There were also far fewer Asian American filmmakers working then, compared to now, and so every film that got finished was a huge accomplishment. We purposefully didn’t try to represent the entirety of the moment, but it’s true that many of the filmmakers from that time are Japanese American, which doesn’t reflect the diversity of who’s making films today. Most importantly, however, there wasn’t the rampant professionalism that exists in independent film today across all genres — the incessant need to fill out grant application after grant application, or to participate in pitch forms and dance for private funders to secure micro-budget support. We are interested in the overlap with the video art and experimental worlds that seemed a lot more prevalent then, where Nam June Paik pioneered the way for artists like Shu Lea Cheang and Richard Fung and others, not just Asians in America. As a result, what was being publicly funded, broadcast, and programmed at film festivals was, paradoxically to our current eyes, mindbogglingly expansive in their treatments of representation and in the form of the films.
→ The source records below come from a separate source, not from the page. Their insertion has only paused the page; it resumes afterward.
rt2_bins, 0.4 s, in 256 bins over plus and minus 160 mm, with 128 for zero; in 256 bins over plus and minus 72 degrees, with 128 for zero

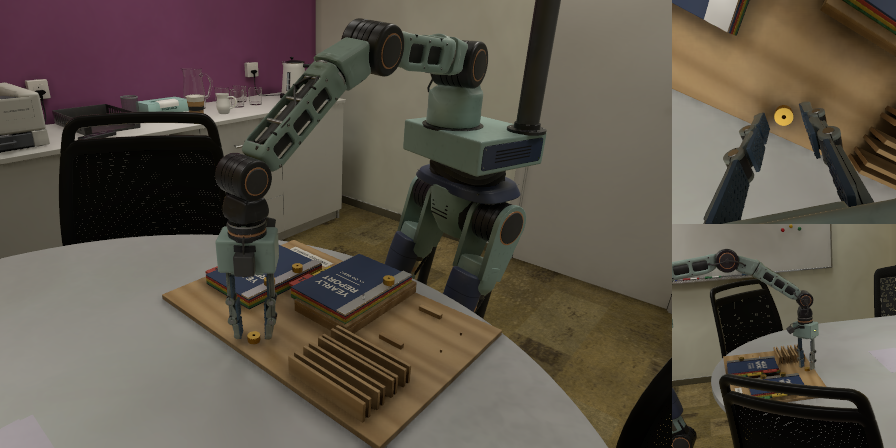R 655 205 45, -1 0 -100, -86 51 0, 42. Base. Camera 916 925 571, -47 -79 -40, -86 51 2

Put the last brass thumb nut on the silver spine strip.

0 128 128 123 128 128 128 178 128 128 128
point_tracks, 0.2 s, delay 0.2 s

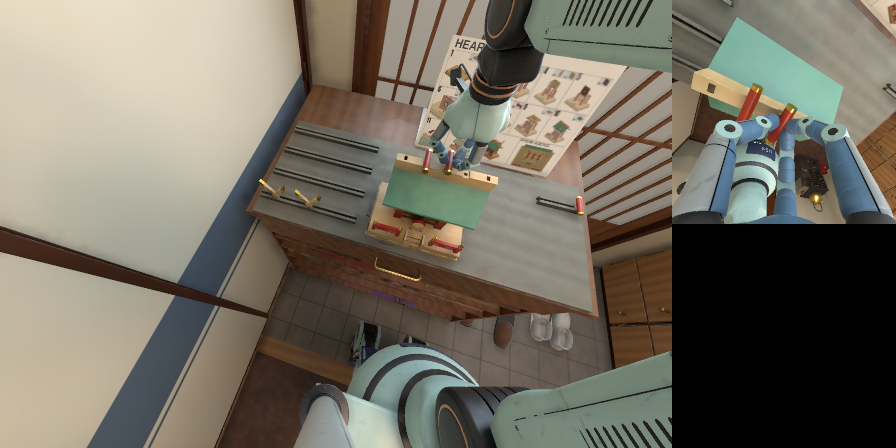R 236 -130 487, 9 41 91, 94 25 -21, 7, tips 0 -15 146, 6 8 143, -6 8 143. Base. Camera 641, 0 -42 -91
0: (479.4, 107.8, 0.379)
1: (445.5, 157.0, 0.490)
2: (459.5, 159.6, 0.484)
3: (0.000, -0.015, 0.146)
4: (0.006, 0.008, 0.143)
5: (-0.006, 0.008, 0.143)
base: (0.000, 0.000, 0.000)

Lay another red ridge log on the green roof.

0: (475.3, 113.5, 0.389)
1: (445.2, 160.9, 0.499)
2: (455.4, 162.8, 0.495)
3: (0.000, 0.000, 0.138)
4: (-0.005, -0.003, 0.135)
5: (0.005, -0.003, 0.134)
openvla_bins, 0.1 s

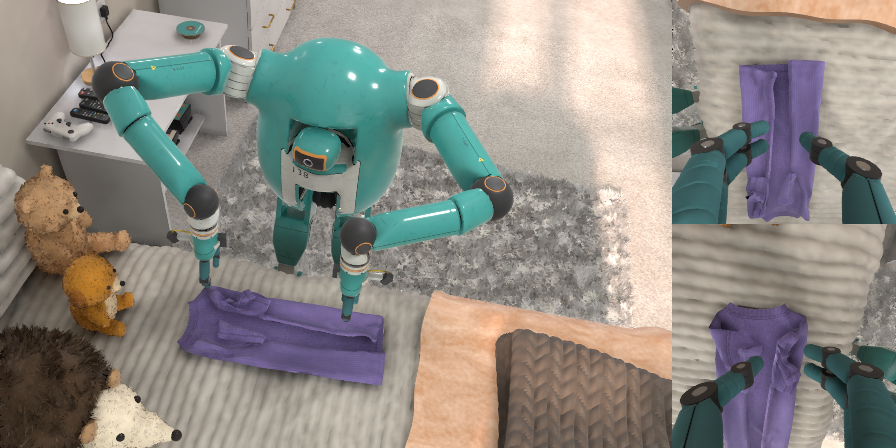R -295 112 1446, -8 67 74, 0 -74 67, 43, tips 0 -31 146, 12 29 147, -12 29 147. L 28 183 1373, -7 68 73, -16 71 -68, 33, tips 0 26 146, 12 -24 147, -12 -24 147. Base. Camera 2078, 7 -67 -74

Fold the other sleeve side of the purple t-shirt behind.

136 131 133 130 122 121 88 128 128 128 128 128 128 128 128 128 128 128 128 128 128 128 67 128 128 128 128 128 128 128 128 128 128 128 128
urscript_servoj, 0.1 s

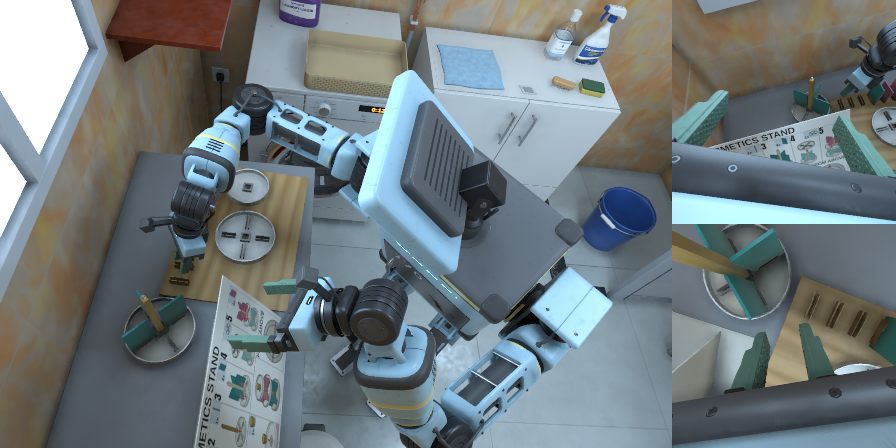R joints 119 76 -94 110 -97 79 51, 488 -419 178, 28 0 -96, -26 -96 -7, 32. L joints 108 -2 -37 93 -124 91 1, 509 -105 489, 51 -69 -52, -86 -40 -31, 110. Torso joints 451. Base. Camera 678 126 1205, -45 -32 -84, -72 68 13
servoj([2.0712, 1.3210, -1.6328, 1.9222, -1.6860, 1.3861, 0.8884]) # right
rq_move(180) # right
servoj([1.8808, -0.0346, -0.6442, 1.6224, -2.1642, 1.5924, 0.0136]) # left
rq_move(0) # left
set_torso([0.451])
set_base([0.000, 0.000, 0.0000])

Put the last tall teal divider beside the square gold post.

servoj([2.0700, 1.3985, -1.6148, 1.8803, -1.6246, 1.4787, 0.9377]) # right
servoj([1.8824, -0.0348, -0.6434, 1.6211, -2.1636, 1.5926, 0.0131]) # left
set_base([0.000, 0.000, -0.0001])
H: A lot of discussion around Asian American media today revolves around representation — good representation, bad representation, a lack of representation, etc. In the ’90s, what was the conversation like? How much overlaps with today? Are there any aspects — priorities, framing, contexts — that are notably different? Is there anything you find interesting about what’s changed over time?
KK & AS: A lot of the conversation was exactly the same, and reminds us of current discourse that centers the goal of achieving complex representation within a commercially viable container! We think there is a lot we can gain by remembering the past. Representation remains an important part of the discourse about Asian American film because its origins stem from a desire to fight harmful stereotypes, and though we like to think there’s progress, things like the rise in hate acts and speech during COVID-19 remind us of the real-world stakes of racism. The ’90s saw a public pushback against the ‘model minority’ term, and the demographics of Asian America were continuing to diversify. There were complicated racial dynamics and anti-Blackness in Asian American communities — compare the LA Uprising / Soon Ja Du shooting of Latasha Harlins with the more recent shooting of Akai Gurley by Peter Liang. There was major mainstream success; the ’90s, after all, were the era of Margaret Cho’s All-American Girl, Ang Lee, Amy Tan, and the Wayne Wang-directed hit film adaptation of The Joy Luck Club. Today, internet-native industries, like YouTube videos, online shorts series, cooking shows, and livestreaming, have many young Asian American stars. They’re not often politicized, though. That’s the thing that is really missing today. The media that’s produced feels defanged compared to the depth of discourse that exists.
My Sight is Lined with Visions runs May 29 through June 7.